LLMs using code to answer questions is nothing new, it's why the "how many Rs in...

adius · 2026-02-24T06:49:40 1771915780

I also think that sandboxing is crucial. That’s why I’m working on a Wolfram Language interpreter that can be run fully sandboxed via WebAssembly: https://github.com/ad-si/Woxi

danpalmer · 2026-02-24T10:10:51 1771927851

Awesome. I'm pretty unfamiliar with the Wolfram Language, but my understanding that the power of it came from the fact it was very batteries-included in terms of standard library and even data connections (like historical weather or stock market data).

What exactly does Woxi implement? Is it an open source implementation of the core language? Do you have to bring your own standard library or can you use the proprietary one? How do data connections fit into the sandboxing?

I realise I may be uninformed enough here that some of these might not make sense though, interested to learn.

adius · 2026-02-24T10:29:59 1771928999

Yes, we agree that a lot of the value comes from the huge standard library. That's why we try to implement as much of it as possible. Right now we support more than 900 functions. All the Data functions will be a little more complicated of course, but they could e.g make a request to online data archives (ourworldindata.org, wikidata.org, …). So I think it's definitely doable.

We also want to provide an option for users to add their own functions to the standard library. So if they e.g. need `FinancialData[]` they could implement it themselves and provide it as a standard library function.

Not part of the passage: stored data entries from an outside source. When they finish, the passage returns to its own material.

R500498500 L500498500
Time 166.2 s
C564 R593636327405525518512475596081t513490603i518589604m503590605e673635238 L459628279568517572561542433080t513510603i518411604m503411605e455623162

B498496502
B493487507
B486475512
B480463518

Someone · 2026-02-24T13:17:38 1771939058

> it's why the "how many Rs in strawberry" question doesn't trip them up anymore, because they can write a few lines of Python to answer it, run that, and return the answer.

That still requires the LLM to ‘decide’ that consulting Python to answer that question is a good idea, and for it to generate the correct code to answer it.

Questions similar to ”how many Rs in strawberry" nowadays likely are in their training set, so they are unlikely to make mistakes there, but it may be still be problematic for other questions.

simianwords · 2026-02-24T08:26:06 1771921566

>LLMs using code to answer questions is nothing new, it's why the "how many Rs in strawberry" question doesn't trip them up anymore, because they can write a few lines of Python to answer it, run that, and return the answer.

False. It has nothing to do with tool use but just reasoning.

FrustratedMonky · 2026-02-24T15:10:30 1771945830

What is reasoning?

I also can not multiply large numbers without a paper and pencil, and following an algorithm learned in school.

That is the same as an LLM running some python, is the same as me following instructions to perform multiplication.

danpalmer · 2026-02-24T10:03:53 1771927433

It's so easy to google this and find that they all do exactly this.

Gemini: https://ai.google.dev/gemini-api/docs/code-execution

ChatGPT: https://help.openai.com/en/articles/8437071-data-analysis-wi...

Claude: https://claude.com/blog/analysis-tool

Reasoning only gets you so far, even humans write code or use spreadsheets, calculators, etc, to get their answers to problems.

simianwords · 2026-02-24T11:09:21 1771931361

you have just linked the fact that they have code executions but not proved that it is needed for strawberry problem.

there are multiple ways to disprove this

1. GPT o1 was released and it never supported the tools and it easily solved the strawberry problem - it was named strawberry internally

2. you can run GPT 5.2-thinking in the API right now and deny access to any tools, it will still work

3. you can run deepseek locally without tools and run it, it will still work

Overall this idea that LLM's cant reason and need tools to do that is misleading and false and easily disproven.

danpalmer · 2026-02-24T11:41:11 1771933271

Oh right you're very focused on specifically the strawberry problem. I just gave that as a throwaway example. It's a solution but not necessarily the solution for something that simple.

My point was much more general, that code execution is a key part of these models ability to perform maths, analysis, and provide precise answers. It's not the only way, but a key way that's very efficient compared to more inference for CoT.

simianwords · 2026-02-24T12:14:02 1771935242

I agree that tool usage dramatically improves the utility of LLM's. But it is absolutely not needed for the strawberry problem.

It can perform complicated arithmatic without tools - multiplying multiple 20 digit numbers, division and so on (to an extent).